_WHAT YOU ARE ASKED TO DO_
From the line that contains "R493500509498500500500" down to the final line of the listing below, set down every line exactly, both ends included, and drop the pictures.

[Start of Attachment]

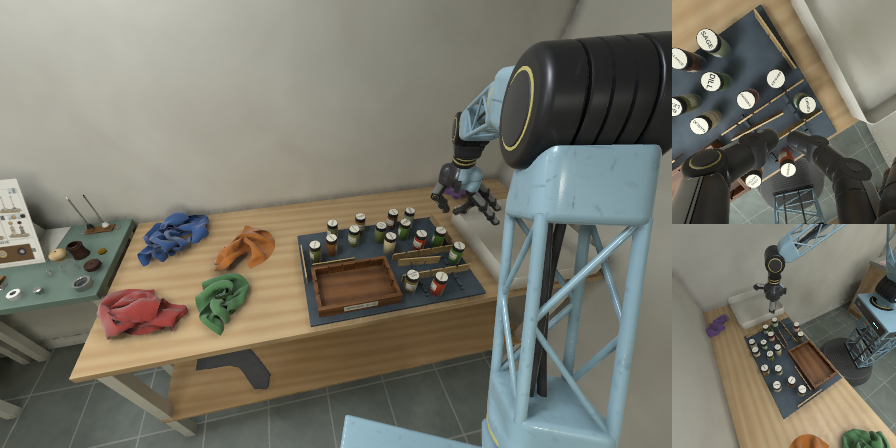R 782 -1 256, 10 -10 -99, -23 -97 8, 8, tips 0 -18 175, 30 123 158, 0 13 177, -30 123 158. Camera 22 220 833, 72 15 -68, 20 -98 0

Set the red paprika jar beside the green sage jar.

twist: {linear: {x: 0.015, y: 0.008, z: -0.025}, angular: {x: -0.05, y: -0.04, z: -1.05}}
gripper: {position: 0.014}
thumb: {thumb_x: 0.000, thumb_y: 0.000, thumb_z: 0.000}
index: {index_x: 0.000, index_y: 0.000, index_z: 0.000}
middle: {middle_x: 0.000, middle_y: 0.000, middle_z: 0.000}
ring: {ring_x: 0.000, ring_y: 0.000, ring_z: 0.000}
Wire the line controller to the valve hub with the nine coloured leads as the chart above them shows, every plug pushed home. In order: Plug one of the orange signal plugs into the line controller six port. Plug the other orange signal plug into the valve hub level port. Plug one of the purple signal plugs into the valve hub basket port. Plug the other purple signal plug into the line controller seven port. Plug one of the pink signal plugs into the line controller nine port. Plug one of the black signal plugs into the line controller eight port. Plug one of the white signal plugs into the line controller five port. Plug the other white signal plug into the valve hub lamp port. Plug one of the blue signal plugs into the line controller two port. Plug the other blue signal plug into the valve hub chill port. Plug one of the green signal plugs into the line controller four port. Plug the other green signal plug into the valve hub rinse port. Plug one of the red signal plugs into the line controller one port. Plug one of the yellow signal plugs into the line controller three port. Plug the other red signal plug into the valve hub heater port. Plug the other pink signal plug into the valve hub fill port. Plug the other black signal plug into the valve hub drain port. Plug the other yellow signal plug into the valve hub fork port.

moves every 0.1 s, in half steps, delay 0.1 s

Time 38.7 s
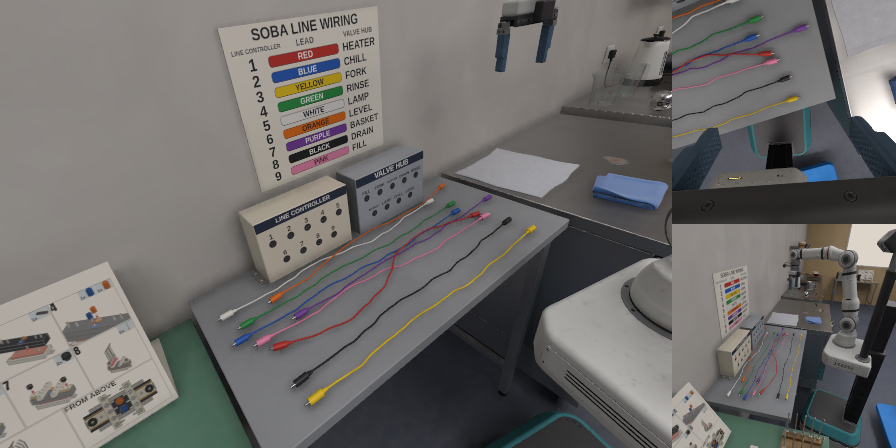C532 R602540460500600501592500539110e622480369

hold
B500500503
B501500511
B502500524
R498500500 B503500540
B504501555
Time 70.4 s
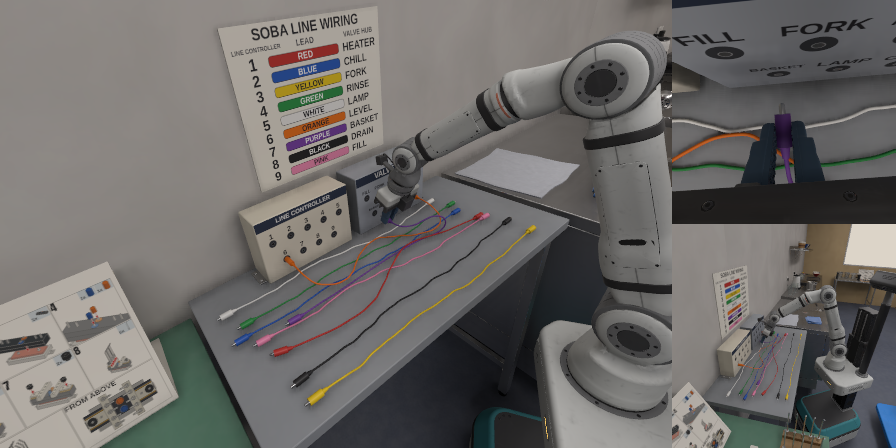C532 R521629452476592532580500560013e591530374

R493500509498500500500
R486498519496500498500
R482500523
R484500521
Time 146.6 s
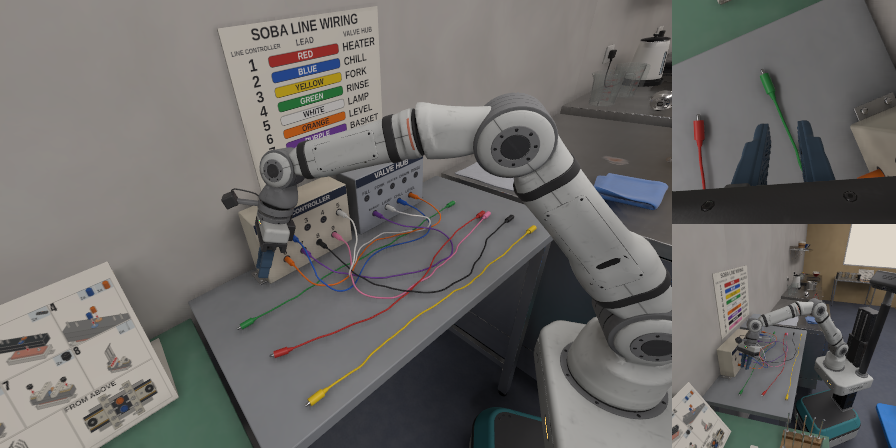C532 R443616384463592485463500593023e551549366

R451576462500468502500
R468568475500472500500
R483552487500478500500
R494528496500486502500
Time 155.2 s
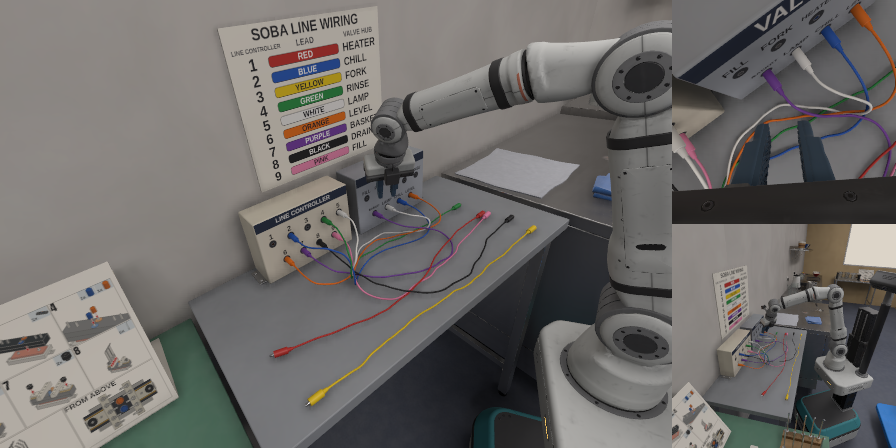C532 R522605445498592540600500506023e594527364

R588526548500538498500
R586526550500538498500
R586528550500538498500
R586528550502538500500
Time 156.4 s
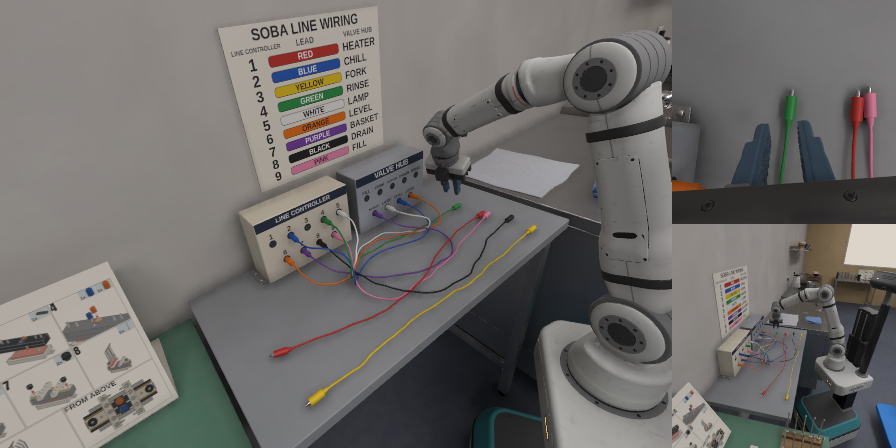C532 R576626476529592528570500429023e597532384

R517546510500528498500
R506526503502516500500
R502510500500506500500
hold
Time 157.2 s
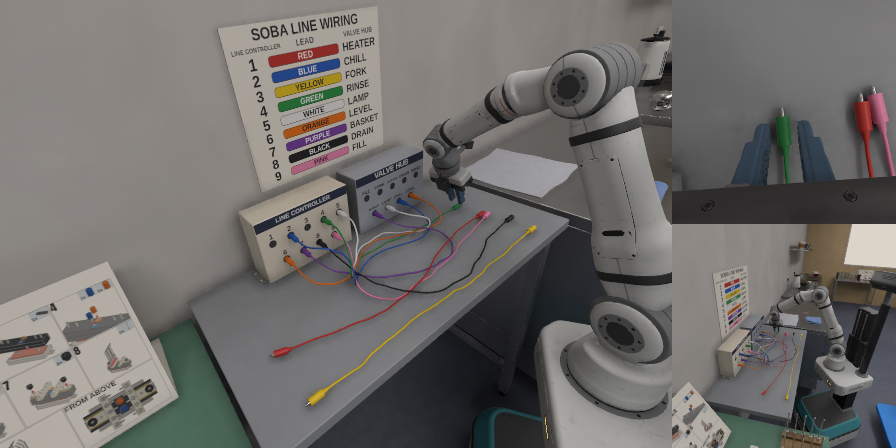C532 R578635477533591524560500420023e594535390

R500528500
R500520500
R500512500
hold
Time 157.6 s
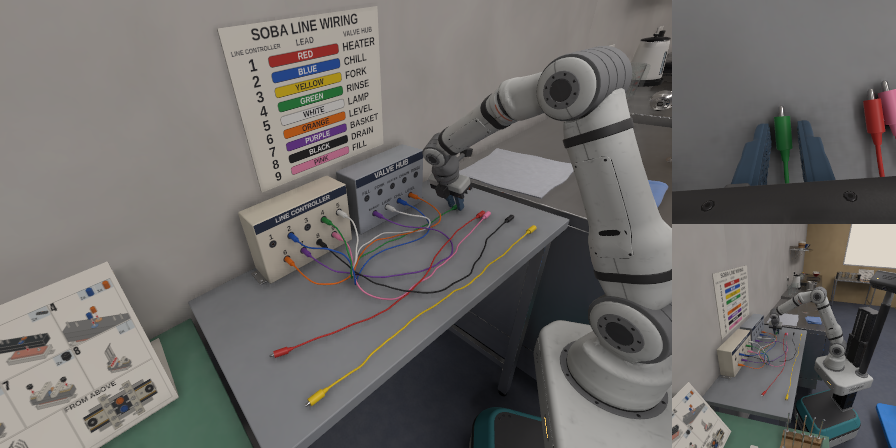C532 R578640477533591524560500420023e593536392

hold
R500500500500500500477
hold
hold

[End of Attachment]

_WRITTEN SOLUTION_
R493500509498500500500
R486498519496500498500
R482500523
R484500521
Time 146.6 s
C532 R443616384463592485463500593023e551549366

R451576462500468502500
R468568475500472500500
R483552487500478500500
R494528496500486502500
Time 155.2 s
C532 R522605445498592540600500506023e594527364

R588526548500538498500
R586526550500538498500
R586528550500538498500
R586528550502538500500
Time 156.4 s
C532 R576626476529592528570500429023e597532384

R517546510500528498500
R506526503502516500500
R502510500500506500500
hold
Time 157.2 s
C532 R578635477533591524560500420023e594535390

R500528500
R500520500
R500512500
hold
Time 157.6 s
C532 R578640477533591524560500420023e593536392

hold
R500500500500500500477
hold
hold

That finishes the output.